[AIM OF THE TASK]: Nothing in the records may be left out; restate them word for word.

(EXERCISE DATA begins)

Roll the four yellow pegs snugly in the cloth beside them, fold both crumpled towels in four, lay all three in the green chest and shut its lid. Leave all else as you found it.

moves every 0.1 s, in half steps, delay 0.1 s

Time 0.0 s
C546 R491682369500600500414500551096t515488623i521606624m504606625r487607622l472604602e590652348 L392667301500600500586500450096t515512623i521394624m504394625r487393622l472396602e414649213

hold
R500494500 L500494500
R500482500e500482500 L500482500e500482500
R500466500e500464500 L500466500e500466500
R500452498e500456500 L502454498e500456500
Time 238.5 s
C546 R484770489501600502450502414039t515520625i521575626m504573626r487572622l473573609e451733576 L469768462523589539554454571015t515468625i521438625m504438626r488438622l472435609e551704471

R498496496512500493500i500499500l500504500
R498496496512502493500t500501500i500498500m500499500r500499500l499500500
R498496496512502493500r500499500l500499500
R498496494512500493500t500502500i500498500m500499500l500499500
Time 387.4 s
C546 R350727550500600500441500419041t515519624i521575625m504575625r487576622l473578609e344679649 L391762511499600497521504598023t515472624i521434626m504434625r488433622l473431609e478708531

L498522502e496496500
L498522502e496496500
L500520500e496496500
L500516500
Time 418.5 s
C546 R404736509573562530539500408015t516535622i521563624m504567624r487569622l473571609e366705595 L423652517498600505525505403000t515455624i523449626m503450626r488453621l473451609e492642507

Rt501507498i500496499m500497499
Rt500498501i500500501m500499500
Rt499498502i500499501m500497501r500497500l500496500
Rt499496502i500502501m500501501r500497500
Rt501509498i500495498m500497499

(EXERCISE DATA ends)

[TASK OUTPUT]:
Roll the four yellow pegs snugly in the cloth beside them, fold both crumpled towels in four, lay all three in the green chest and shut its lid. Leave all else as you found it.

moves every 0.1 s, in half steps, delay 0.1 s

Time 0.0 s
C546 R491682369500600500414500551096t515488623i521606624m504606625r487607622l472604602e590652348 L392667301500600500586500450096t515512623i521394624m504394625r487393622l472396602e414649213

hold
R500494500 L500494500
R500482500e500482500 L500482500e500482500
R500466500e500464500 L500466500e500466500
R500452498e500456500 L502454498e500456500
Time 238.5 s
C546 R484770489501600502450502414039t515520625i521575626m504573626r487572622l473573609e451733576 L469768462523589539554454571015t515468625i521438625m504438626r488438622l472435609e551704471

R498496496512500493500i500499500l500504500
R498496496512502493500t500501500i500498500m500499500r500499500l499500500
R498496496512502493500r500499500l500499500
R498496494512500493500t500502500i500498500m500499500l500499500
Time 387.4 s
C546 R350727550500600500441500419041t515519624i521575625m504575625r487576622l473578609e344679649 L391762511499600497521504598023t515472624i521434626m504434625r488433622l473431609e478708531

L498522502e496496500
L498522502e496496500
L500520500e496496500
L500516500
Time 418.5 s
C546 R404736509573562530539500408015t516535622i521563624m504567624r487569622l473571609e366705595 L423652517498600505525505403000t515455624i523449626m503450626r488453621l473451609e492642507

Rt501507498i500496499m500497499
Rt500498501i500500501m500499500
Rt499498502i500499501m500497501r500497500l500496500
Rt499496502i500502501m500501501r500497500
Rt501509498i500495498m500497499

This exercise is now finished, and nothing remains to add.